Background technology
The improvement of atmosphere pollution PM2.5 is the significant problem for being badly in need of solving in current economic development.Chinese ring in 2014
Guarantor portion requires each provincial capital to carry out the origin analysis work of PM2.5, and puts into effect《Source of atmospheric particulate matter analytic technique refers to
South》.This work development be beneficial to while sustained economic development it is most economical, most reasonable, most effective, administer stage by stage
With control atmosphere pollution.
Currently, the method for determining air primary pollution source is mainly using the receptor model method in PM2.5 Source Apportionments.

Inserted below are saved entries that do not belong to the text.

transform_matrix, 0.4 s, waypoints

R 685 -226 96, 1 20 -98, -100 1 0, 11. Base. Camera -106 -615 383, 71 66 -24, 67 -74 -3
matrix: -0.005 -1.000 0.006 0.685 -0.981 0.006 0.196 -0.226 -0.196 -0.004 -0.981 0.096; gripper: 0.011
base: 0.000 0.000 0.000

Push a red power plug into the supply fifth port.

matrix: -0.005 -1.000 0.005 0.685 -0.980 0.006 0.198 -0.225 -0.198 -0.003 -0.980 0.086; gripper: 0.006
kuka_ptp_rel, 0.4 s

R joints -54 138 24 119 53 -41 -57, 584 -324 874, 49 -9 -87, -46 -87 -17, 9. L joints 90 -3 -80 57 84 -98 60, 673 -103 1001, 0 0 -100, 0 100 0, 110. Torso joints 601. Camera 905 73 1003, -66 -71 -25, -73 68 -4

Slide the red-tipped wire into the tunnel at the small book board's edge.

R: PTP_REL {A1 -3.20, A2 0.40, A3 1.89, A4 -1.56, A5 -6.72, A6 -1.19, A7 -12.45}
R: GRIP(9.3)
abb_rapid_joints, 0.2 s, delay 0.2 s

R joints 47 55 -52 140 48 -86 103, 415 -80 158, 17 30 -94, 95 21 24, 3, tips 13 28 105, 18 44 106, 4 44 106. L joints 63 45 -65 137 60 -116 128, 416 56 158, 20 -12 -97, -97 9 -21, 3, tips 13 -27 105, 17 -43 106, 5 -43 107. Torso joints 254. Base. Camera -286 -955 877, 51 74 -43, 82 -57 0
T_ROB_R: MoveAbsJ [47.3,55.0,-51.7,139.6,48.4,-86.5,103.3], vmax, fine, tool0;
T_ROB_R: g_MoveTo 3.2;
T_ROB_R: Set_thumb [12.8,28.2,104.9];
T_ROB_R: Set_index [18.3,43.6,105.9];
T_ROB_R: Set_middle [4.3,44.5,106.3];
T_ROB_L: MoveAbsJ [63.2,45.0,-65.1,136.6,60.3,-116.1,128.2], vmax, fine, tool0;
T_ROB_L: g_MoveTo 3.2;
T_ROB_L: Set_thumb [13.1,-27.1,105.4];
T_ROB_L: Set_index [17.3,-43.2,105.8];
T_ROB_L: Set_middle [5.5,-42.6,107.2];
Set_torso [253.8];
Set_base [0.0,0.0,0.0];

Receptor model method is mathematically to determine coming for pollution according to the ingredient of PM2.5 compositions and the ingredient and feature of pollution sources
Source, the method is complicated for operation, and there are many problems, as with linear method handle it is nonlinear, with Self-organization
Photochemical fog process;The few variation etc. if do not considered discharge amount of pollution and meteorological condition of the adopted information content of analysis;Only
It is the analysis etc. to local period and region.
Invention content
Purpose of the present invention is to propose the determination method of urban atmosphere PM2.5 primary pollution sources, for instructing PM2.5 to decline
Effective control.
The present invention includes the following steps:
1)Using one group of continuous monitoring data of urban area monitoring station, by making dependent variable O3Concentration and independent variable
The relational graph of NOx concentration judges that nearby ozone generates affiliated control zone to the monitoring station:
Work as O3Concentration declines with the increase of NOx concentration, then it is the control zones VOCs that ozone, which generates affiliated control zone,;
Work as O3Concentration increases with the increase of NOx concentration, then it is the control zones NOx that ozone, which generates affiliated control zone,;
In the control zones NOx and the control zones VOCs intersection then area's transition region in order to control;
The judgement that ozone generates affiliated control zone within the scope of urban area is the synthesis of each monitoring station.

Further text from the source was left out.